Friday, July 30, 2010
Well, that's it folks. No more Lisbeth, no more Mikael. Unless Larsson's girlfriend, father and brother sort out their differences over the late author's estate, and hire someone to complete the unfinished fourth installment, this is the end. We have the Swedish films to look forward to, of course, and the US version if casting doesn't make several potentially fatal errors, but that is little consolation for what could have been the biggest series in decades. Forgive me for a moment while I go cry in my Carlsberg Lager.
There probably isn't much sense in revealing the plot. It has been beaten to death on the blogs, and, frankly, you really must read the first two installments (The Girl With the Dragon Tattoo and The Girl That Played With Fire) if you don't want to be completely lost. But just so I can feel like I am doing my job, I'll say a few words.
After being shot in the head and buried alive by her most vile bastardly father and half-brother, Lisbeth hangs onto life, being the resilient survivor that we know and love. She is hospitalized and in rehabilitation for most of the story, but still is very much present and doing her thing, which happens to be kicking everyone's ass with her computer hacking skillz. Mikael is once again the knight in shining armor, and digs up the whole scoop on the depth of the governmental conspiracy that lies behind Lisbeth's father, which is controlled by men who mean to protect their secrets at all costs. And he picks up a hard-bodied honey along the way. (What is up with this guy's sex appeal anyway? Women drop like flies at his feet...).
And for a guy that wouldn't live to see the completion of his fourth book, Larsson did a mighty fine job of wrapping things up. Can you imagine if he had failed to finish THIS book? I would have had a cat. We can be at peace with this ending.
But I have to bring up the contrary opinion. A few discs into this book, I became aware of a several posts concerning Larsson's poor writing style. Yes, the rule of thumb for not only literature but movies is "show, don't tell". Don't tell me the person is upset, show them in a fit of despair as they collapse on the bed in tears. Critics of Larsson claim that he is a teller and has been damned for it. Hmmm. I went back to my iPod and listened.
They are right.
How did I not see this? This is truly a critical flaw.
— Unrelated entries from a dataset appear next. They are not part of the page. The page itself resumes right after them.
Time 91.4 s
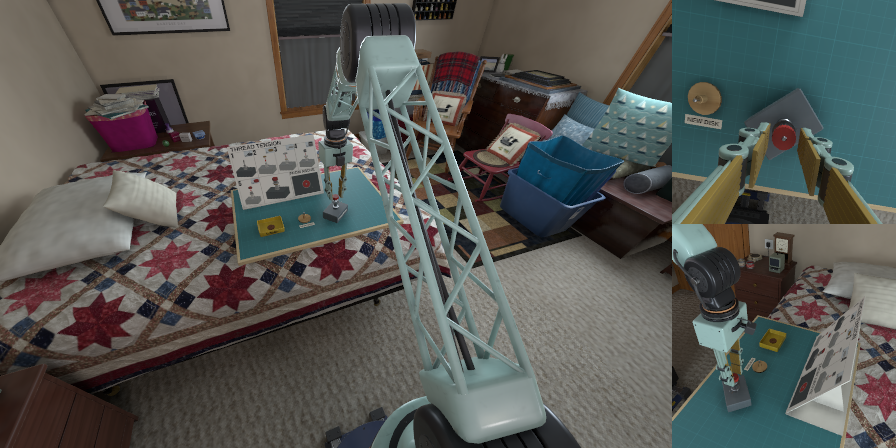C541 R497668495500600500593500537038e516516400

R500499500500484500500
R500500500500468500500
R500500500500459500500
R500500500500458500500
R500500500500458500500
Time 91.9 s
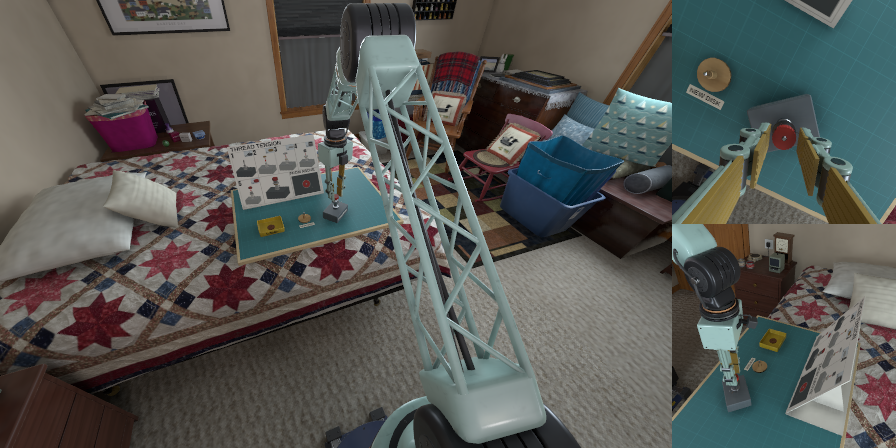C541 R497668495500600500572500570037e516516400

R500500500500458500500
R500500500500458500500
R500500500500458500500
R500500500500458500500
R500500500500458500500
So why have I completely fallen in love with the series and failed to notice?
Well, the first reason would be the wondrous narration of Simon Vance. His caramel-smooth voice makes it all really compelling and intellectual. He could make The DiVinci Code feel like a revered classic. I know a number of books that could have used his expertise.
But the second reason, and just as important, is the character of Lisbeth Salander. I doubt if I would actually like her if I met her, but I want to protect her, take a bullet for her, and give her a great big hug. How is it, that an author that tells us everything and shows us very little, has created a character in which I am invested more than any other? And I'm not the only one. There is an army of Lisbeth fans. Hollywood actresses are mud-wrestling over the priviledge of playing her.
There are definitely issues in the third installment. It wanders. It needs editing. There are so many words. Holy moly. What they ate. What they wore. The history of Amazon women. But about 2/3 of the way through the story we come to The Trial. The one where Lisbeth fights for not only her freedom, but her rights as a human being. For justice and redemption. It is nearly impossible to stop reading during this portion of the novel. It is tight and tense, and fist-pumping awesome. You forget the flaws. You want to start the Lisbeth Salander fan club. You fear you will curse and rip at your clothing if the US producer casts Kristen Stewart in her role. I carelessly cast aside the showing or telling, and at the risk of my book blogger cred, I will shamelessly declare my love.
If I had to rank the books in the series, I liked The Girl Who Played With Fire the most, followed by The Girl With the Dragon Tattoo, and this book coming in last. But it is a means to an end. A very poignant end.